The question remains: If not Biden, then who? The most viable third-party candidate is Robert F. Kennedy Jr., who consistently polls between 5% and 10% at the national level. Many young people view RFK Jr. as an anti-war candidate, according to the Democratic organiser, who lamented that most Americans are unaware of the candidate’s strong support for Israel’s war.
Walsh said he’s not considering any third candidates and would instead simply ignore the top of the ballot come November. But, in the end, he will likely hold his nose and vote for Biden, he told °®Âţµş.
Will others follow? It depends on whether Biden is willing to accept some difficult facts, argued Zogby, who served on the executive committee of the Democratic National Committee until 2017.
Despite his long career in Democratic politics, Zogby says he and other Arab American leaders haven’t been invited to the White House for a meeting since November even as a powerful anti-Biden movement has grown in their community.
“If they did outreach, they'd have to be willing to hear bad news,” he said. “Maybe they just don't want to do that.”
Countdown to Chicago
Perhaps the greatest fear among Biden’s supporters is a repeat of the violence at the 1968 Democratic convention, when cops clashed with anti-Vietnam War protestors in an incident that likely contributed to Richard Nixon’s election victory.
One way to reduce the likelihood of such an outcome would be to simply stop deploying the police to break up protest encampments. If the events of the 1960s taught us anything, it’s that sending in the cops will tend to galvanise protestors and escalate the situation, according to historian Mitchell Hall of Central Michigan University.
Officials later blamed police for the violence at the convention, but Americans at the time only saw chaos in the streets, Hall notes.
"There's a concern that this could boil over into the Democratic National Convention. If they don’t resolve this, there's gonna be a real mess"
Indeed, that pattern has played out again in recent weeks. Republicans and pro-Israel advocates have seized on images of violence at protests without noting that they all came after police or National Guard troops were called in. An initial round of arrests at Columbia played into students’ decision to seize a building in the first place, making reference to 1960s-era protests that the university now praises.

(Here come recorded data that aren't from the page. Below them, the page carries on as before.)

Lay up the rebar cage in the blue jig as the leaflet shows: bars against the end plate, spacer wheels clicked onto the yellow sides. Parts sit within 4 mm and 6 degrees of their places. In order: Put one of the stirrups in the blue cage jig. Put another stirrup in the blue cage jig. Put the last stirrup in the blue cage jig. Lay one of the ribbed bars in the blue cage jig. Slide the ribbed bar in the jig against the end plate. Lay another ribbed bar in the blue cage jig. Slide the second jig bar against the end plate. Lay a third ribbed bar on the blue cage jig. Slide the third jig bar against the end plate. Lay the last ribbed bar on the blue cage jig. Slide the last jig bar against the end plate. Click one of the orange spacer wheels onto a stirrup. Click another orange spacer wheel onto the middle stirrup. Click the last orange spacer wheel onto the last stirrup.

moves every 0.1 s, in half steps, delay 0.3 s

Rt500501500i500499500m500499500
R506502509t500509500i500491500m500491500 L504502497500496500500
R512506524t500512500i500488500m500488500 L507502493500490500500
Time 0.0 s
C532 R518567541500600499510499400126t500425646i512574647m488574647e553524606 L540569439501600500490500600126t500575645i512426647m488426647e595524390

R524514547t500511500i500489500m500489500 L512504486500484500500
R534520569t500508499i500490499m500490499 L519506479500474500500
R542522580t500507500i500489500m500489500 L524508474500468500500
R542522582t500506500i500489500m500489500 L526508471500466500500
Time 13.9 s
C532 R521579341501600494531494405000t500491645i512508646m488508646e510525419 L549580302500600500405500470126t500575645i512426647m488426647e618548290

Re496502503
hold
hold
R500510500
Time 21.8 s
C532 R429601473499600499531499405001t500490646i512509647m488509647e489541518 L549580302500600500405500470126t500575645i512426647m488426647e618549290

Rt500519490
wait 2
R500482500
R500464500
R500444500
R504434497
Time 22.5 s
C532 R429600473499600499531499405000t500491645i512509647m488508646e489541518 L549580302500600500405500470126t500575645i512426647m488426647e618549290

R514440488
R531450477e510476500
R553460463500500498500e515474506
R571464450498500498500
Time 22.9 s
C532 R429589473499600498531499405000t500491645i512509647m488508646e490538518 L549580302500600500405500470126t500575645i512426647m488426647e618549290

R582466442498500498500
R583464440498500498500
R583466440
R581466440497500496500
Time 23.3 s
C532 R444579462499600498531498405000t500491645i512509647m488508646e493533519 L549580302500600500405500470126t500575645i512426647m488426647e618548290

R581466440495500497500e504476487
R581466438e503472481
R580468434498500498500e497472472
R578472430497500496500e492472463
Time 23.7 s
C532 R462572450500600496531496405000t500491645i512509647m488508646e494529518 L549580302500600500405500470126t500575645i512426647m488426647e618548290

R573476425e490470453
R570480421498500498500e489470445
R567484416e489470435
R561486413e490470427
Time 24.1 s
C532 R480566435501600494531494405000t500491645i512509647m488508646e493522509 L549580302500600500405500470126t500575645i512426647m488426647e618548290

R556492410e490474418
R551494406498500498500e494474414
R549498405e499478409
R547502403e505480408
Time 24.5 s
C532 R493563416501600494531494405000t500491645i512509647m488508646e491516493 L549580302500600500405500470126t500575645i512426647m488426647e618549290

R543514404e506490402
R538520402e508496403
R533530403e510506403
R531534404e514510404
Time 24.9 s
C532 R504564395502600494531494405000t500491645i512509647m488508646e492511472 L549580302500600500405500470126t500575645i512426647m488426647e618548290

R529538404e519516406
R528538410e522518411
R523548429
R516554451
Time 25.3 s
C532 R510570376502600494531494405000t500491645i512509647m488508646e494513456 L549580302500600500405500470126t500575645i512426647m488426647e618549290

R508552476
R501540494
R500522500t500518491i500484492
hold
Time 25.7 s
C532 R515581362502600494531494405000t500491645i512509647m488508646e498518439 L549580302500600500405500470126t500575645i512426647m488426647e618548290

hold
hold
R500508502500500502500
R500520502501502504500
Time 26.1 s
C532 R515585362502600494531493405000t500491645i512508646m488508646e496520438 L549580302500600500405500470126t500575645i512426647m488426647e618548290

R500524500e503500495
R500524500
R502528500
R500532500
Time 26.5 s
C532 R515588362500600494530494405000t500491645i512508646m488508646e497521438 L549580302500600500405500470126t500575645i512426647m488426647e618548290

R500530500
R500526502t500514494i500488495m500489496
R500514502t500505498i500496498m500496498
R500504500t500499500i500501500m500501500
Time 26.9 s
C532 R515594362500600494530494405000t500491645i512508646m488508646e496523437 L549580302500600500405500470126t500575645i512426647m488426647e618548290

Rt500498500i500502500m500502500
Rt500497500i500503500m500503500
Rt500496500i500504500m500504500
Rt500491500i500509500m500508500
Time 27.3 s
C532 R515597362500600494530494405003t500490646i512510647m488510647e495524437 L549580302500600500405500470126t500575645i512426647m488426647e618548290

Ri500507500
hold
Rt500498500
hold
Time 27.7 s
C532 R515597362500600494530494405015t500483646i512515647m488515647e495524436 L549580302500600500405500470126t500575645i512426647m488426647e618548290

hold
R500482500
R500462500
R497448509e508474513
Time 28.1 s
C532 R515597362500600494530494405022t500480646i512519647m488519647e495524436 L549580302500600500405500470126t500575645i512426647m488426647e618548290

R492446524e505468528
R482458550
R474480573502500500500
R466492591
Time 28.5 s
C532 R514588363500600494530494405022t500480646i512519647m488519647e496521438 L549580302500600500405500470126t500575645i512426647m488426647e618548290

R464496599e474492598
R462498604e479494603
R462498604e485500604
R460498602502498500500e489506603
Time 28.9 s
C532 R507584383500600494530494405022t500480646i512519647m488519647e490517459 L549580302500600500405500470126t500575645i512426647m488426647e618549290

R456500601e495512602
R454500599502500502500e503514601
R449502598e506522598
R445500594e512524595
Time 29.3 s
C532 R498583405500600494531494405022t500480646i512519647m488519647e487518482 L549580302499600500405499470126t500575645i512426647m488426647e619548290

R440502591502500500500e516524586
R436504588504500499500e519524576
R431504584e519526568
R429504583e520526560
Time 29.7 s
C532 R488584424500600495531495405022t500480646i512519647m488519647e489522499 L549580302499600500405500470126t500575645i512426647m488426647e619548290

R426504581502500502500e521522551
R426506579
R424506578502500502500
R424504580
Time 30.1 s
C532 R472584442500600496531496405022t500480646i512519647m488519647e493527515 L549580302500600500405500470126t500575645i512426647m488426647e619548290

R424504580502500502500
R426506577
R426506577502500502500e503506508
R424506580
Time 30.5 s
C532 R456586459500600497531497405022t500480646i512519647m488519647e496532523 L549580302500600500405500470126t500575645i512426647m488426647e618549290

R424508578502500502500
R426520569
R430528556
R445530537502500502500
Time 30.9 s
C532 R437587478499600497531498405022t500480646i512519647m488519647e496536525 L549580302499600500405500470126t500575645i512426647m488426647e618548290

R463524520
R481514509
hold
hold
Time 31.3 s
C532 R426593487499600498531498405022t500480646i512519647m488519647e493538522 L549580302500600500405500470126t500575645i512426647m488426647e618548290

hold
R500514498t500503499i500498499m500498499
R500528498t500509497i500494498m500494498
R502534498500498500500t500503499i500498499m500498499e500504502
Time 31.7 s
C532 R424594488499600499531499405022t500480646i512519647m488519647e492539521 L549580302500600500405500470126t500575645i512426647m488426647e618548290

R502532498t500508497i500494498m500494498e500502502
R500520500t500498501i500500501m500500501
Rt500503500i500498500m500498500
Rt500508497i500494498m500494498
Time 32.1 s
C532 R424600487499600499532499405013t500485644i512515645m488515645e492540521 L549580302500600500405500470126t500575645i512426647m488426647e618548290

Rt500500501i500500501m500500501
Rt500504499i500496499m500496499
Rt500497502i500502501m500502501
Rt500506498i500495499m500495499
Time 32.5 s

By contrast, less violent responses have allowed administrators to strike deals with protestors, to peaceful resolutions at Northwestern, Brown, and Rutgers.
But political violence has a tendency to spread, as witnessed last week when pro-Israel agitators attacked a Gaza solidarity encampment at UCLA, injuring at least 15 protestors. And it will only get more difficult to keep a lid on things if Israel follows through on its threat to invade Rafah, where more than a million Palestinians have been pushed since the start of the war.
The potential for clashes at the convention in Chicago this August has Democrats in Congress worried that the worst is yet to come, according to Hassan el-Tayyab, the legislative director of the Friends Committee on National Legislation.
“There's a concern that this could boil over into the DNC,” el-Tayyab said. “If they don’t resolve this, there’s gonna be a real mess.”